La musica teatrale di Cavalli procede dal recitativo declamatorio all’aria per graduale Commented [1]: Colorito e sottolineato enfaticamente
espansione; Gli ampi recitativi sono spesso interrotti o conclusi per far risaltare un certo
passo significativo del testo. Quasi tutte le arie sono in ritmo ternario. Lo stile melodico è
prevalentemente sillabico.
Antonio Cesti fu il compositore che più contribuì a dare all’opera la sua forma per lungo
tempo definitiva, nella quale il pezzo chiuso (aria solistica, duetto) diventa l’elemento
fondamentale per la costruzione melodrammatica, fondata sempre più sulla separazione
netta tra recitativo e aria.
Enorme fu la fortuna delle sue opere, in particolare di:
- Orontea (Venezia, 1649)
- Alessandro vincitor di se stesso (Venezia 1651)
- Dori (Innsbruck 1657)
- Tito (Venezia 1666)
Furono questi suoi drammi a inaugurare alcuni teatri di città periferiche o di provincia
(Cremona, Foligno, Macerata, Torino, Viterbo, Pavia, Portomaggiore). La molteplicità delle
rappresentazioni della stessa opera in diversi teatri causò la consuetudine di introdurre una
serie di modifiche ogni volta diverse in adattamenti, manipolazioni testuali e musicali,
sostituzioni di interi brani o singoli passi. Le ragioni di queste modifiche erano
prevalentemente per valorizzare le diverse risorse vocali di diversi interpreti e per adeguarsi
alle tradizioni e ai gusti dei diversi pubblici.
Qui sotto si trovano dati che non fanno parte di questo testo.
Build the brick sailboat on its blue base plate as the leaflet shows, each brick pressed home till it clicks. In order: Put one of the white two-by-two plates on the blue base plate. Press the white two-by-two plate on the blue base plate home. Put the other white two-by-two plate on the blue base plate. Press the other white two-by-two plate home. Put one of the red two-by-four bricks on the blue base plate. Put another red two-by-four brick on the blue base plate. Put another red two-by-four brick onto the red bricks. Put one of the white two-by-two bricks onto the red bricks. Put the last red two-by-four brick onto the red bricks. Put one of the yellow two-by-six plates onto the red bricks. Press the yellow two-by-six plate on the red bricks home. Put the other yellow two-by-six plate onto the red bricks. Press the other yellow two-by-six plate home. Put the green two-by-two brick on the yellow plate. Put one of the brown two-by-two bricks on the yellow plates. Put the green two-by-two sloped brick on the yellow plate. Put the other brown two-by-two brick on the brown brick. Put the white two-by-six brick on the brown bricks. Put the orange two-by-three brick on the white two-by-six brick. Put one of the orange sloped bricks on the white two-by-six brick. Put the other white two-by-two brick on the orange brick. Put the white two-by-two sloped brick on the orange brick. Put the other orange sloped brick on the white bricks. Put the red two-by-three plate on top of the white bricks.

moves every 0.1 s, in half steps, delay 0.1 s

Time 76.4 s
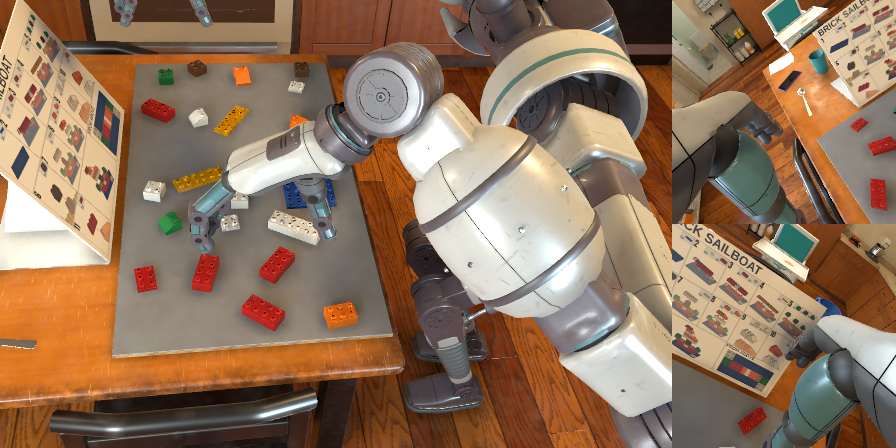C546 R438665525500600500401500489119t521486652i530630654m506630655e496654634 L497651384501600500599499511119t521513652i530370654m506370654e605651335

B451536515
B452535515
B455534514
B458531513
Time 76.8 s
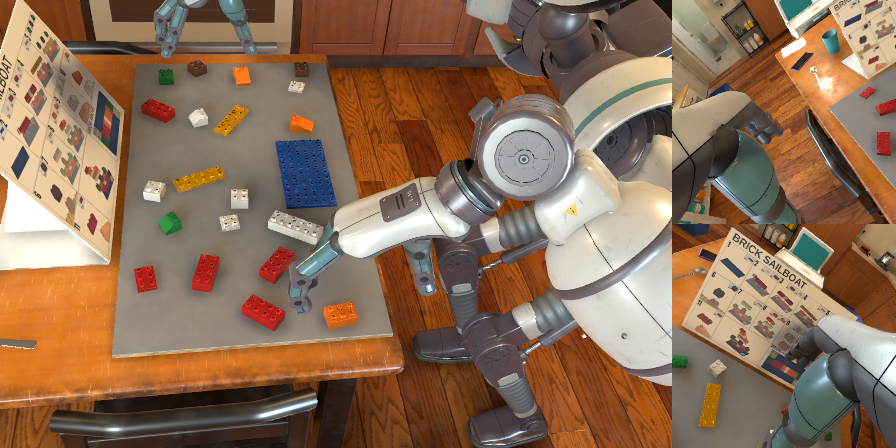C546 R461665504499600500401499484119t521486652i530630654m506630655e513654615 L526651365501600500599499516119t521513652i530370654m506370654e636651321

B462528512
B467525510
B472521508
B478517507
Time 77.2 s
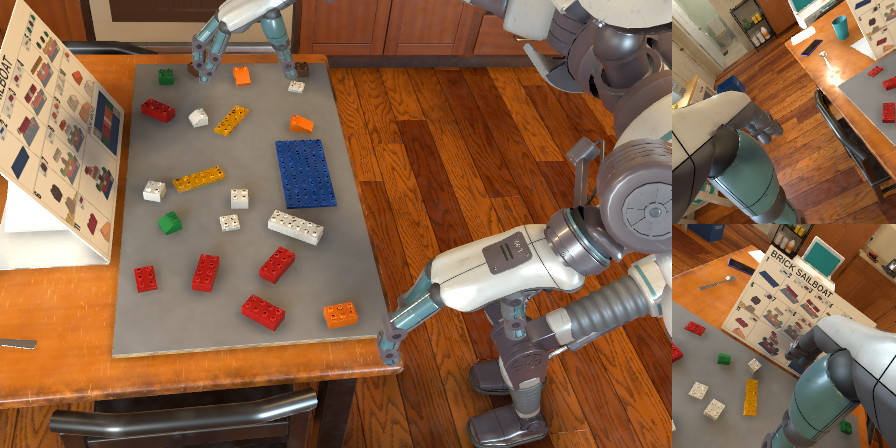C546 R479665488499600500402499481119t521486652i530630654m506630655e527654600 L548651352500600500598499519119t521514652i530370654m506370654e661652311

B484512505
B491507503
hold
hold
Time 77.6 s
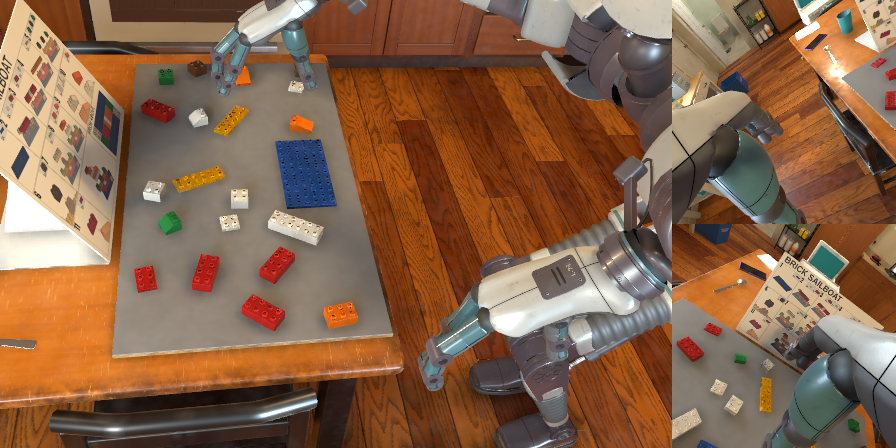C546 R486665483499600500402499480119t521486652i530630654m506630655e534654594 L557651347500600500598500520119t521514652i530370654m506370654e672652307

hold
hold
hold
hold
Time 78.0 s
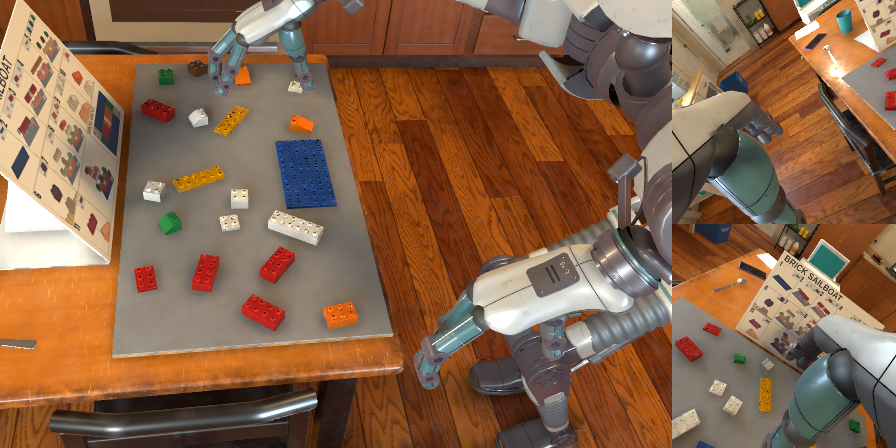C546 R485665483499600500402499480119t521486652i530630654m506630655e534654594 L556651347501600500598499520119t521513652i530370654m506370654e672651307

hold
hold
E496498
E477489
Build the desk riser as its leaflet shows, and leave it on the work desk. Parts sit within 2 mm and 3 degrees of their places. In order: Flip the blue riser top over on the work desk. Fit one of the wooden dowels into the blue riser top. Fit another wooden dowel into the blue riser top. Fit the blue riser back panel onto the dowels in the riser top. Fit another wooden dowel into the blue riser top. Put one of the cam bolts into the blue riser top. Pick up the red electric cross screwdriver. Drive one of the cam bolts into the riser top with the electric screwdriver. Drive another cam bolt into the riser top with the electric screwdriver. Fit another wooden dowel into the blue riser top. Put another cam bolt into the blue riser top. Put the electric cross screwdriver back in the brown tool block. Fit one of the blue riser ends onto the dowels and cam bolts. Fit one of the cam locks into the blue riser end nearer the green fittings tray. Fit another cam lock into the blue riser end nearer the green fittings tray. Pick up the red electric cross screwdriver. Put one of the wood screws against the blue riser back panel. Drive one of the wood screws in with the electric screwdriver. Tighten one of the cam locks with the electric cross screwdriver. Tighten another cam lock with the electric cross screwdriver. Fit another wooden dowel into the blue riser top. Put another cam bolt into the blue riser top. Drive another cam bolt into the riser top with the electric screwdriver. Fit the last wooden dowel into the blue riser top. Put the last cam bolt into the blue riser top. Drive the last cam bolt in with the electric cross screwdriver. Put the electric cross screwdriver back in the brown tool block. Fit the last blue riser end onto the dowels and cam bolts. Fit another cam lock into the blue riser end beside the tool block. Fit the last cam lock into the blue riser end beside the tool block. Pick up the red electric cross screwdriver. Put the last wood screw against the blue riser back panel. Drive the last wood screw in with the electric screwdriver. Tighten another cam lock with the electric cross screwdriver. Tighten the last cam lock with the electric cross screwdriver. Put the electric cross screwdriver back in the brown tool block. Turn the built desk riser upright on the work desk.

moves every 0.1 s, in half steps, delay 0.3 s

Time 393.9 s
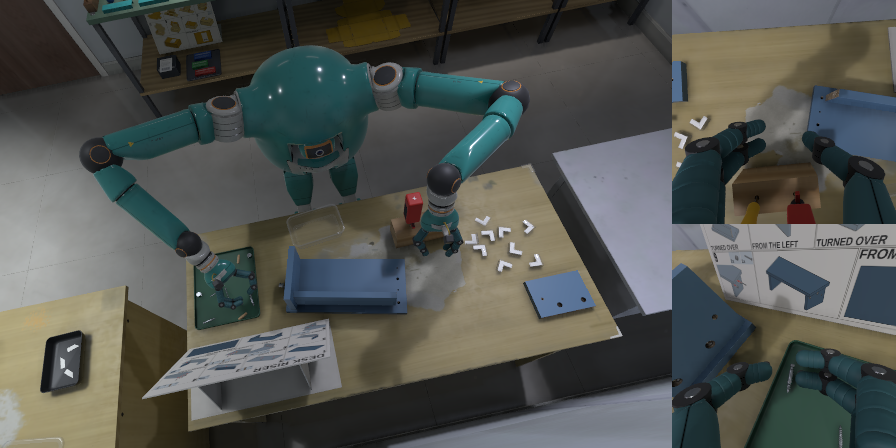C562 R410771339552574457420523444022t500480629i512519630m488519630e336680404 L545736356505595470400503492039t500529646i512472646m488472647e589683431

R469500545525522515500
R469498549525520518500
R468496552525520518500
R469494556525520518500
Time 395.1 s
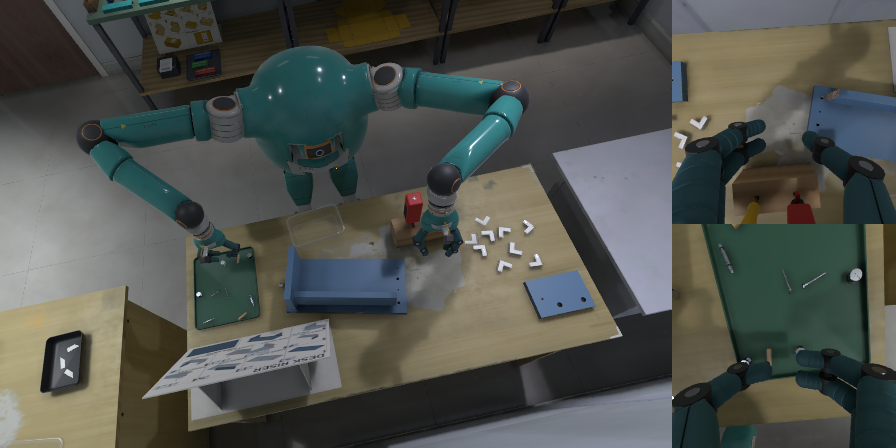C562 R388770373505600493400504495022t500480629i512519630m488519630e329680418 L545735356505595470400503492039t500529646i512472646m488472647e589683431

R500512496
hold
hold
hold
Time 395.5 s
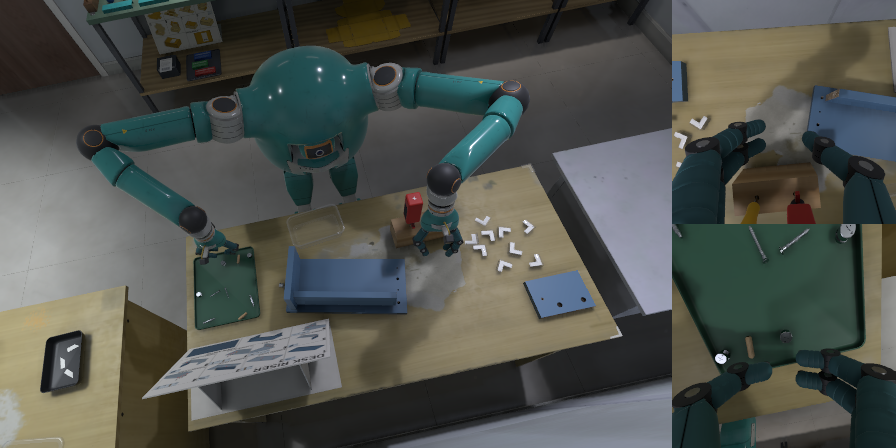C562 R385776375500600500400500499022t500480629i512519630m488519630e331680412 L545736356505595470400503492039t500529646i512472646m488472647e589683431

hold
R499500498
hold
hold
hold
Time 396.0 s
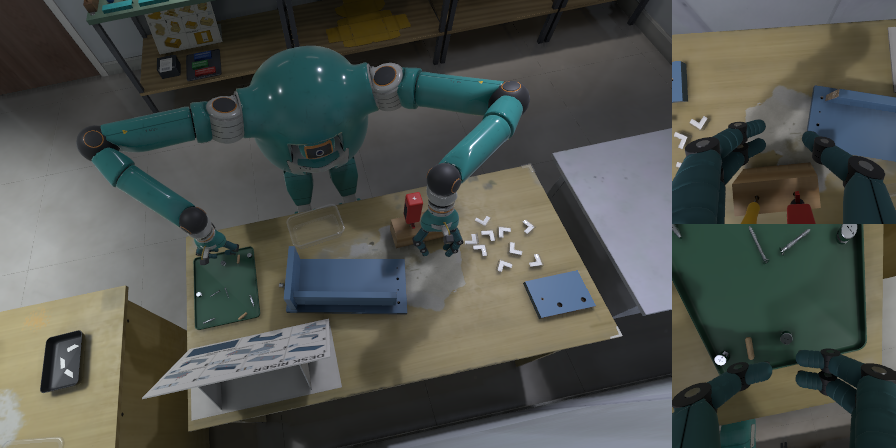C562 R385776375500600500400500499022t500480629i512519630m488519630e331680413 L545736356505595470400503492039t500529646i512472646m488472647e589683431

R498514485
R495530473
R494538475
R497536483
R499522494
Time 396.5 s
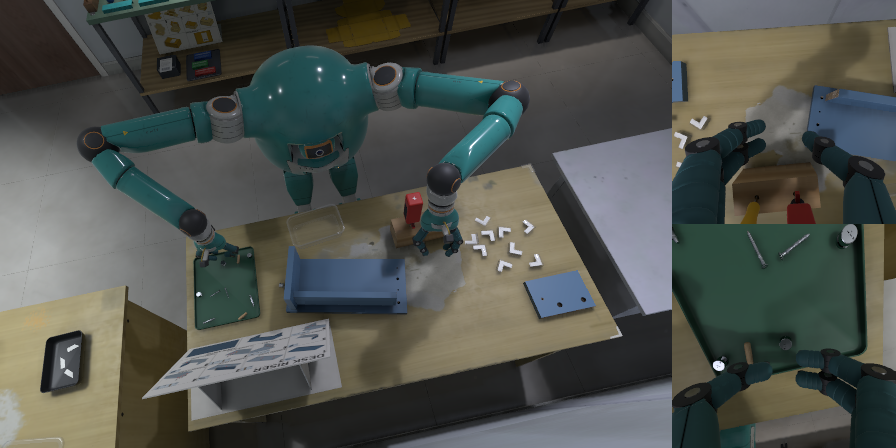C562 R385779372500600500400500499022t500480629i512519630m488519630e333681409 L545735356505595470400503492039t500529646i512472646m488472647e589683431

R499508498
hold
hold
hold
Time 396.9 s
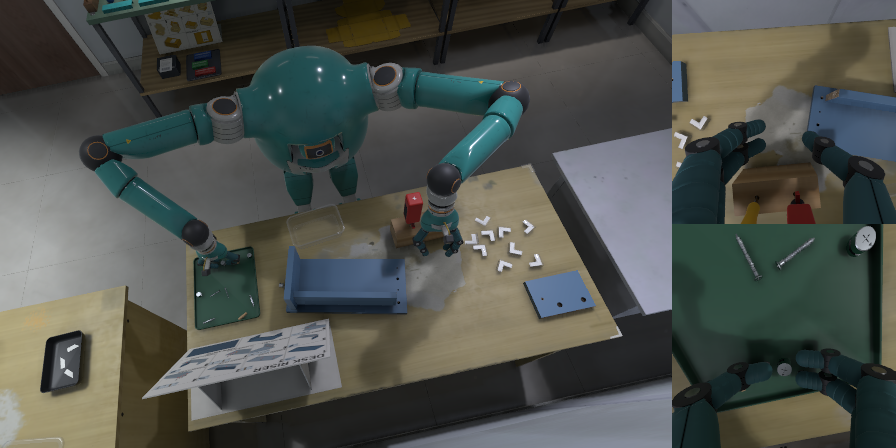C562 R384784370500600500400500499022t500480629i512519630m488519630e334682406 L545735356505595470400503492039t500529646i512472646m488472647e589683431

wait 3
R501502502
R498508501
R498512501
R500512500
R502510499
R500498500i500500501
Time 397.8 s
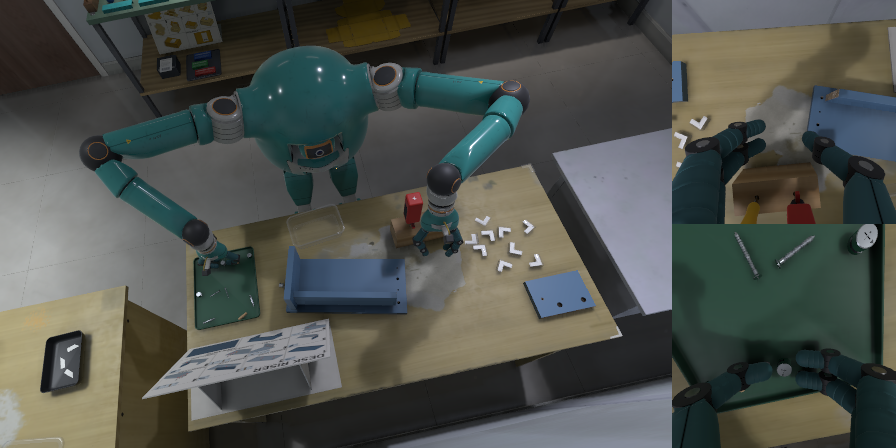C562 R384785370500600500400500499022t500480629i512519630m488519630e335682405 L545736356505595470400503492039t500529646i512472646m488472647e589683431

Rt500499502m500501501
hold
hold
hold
Quasi tutta la carriera di questo compositore di Arezzo si svolge presso la famiglia Medici.
Da frate francescano maestro di cappella al duomo di Volterra (1645-1649) egli dopo essere
stato introdotto dai Medici a Venezia nel 1651 come compositore e cantante, divenne
maestro del teatro d’opera di corte a Innsbruck (1652) e a Vienna (1666). Morì
quarantaseienne a Firenze, probabilmente avvelenato.
Numerose sono le arie patetiche a ritmo ternario costruite sopra un basso ostinato che a
differenza di Cavalli è raramente presentato in forma cromatica.
Viene pure impiegata la tradizionale organizzazione strofica (a b b). Numerose arie sono
composte nella struttura tripartita col da capo (A B A) con un ritornello strumentale ripetuto
dopo la prima e la seconda parte nonchè alla fine dell’aria.
Preludi e ritornelli strumentali (spesso due violini e basso continuo) delle arie mostrano
spesso una ricchezza e un’ampiezza inconsuete per il suo tempo.
Frequenti sono i motivi (Tema fondamentale o accessorio di un pezzo musicale ) fra ritornello e
aria. Molte arie hanno in apertura un motivo che, annunciato dalla parte vocale, viene subito
ripreso dagli strumenti o dal solo basso continuo e poi ricantato dalla voce. Questo tipo di
aria (Devisen-aire, aria con motto come viene definita dal musicologo H. Riemann) ebbe
larga diffusione fino ai primi decenni del Settecento e fu adottato anche nelle musiche vocali
e strumentali da molti compositori tedeschi come Bach e Handel.
Passaggi vocalizzati piuttosto estesi ispirati a formule strumentali che prevedono ampi
intervalli melodici e rapidi movimenti di crome e semicrome. I passaggi virtuosistici si
estendono anche alle parti buffe, come raramente era avvenuto in precedenza.
L’aria finisce per diventare l’entità minima significante dell’opera su cui si concentra tutto
l’interesse del compositore e dell’ascoltatore. È sintomatico come in questo momento
comincino a comparire i nomi dei cantanti esecutori nei libretti a stampa, data l’importanza
sempre maggiore che ricevono in questo momento storico.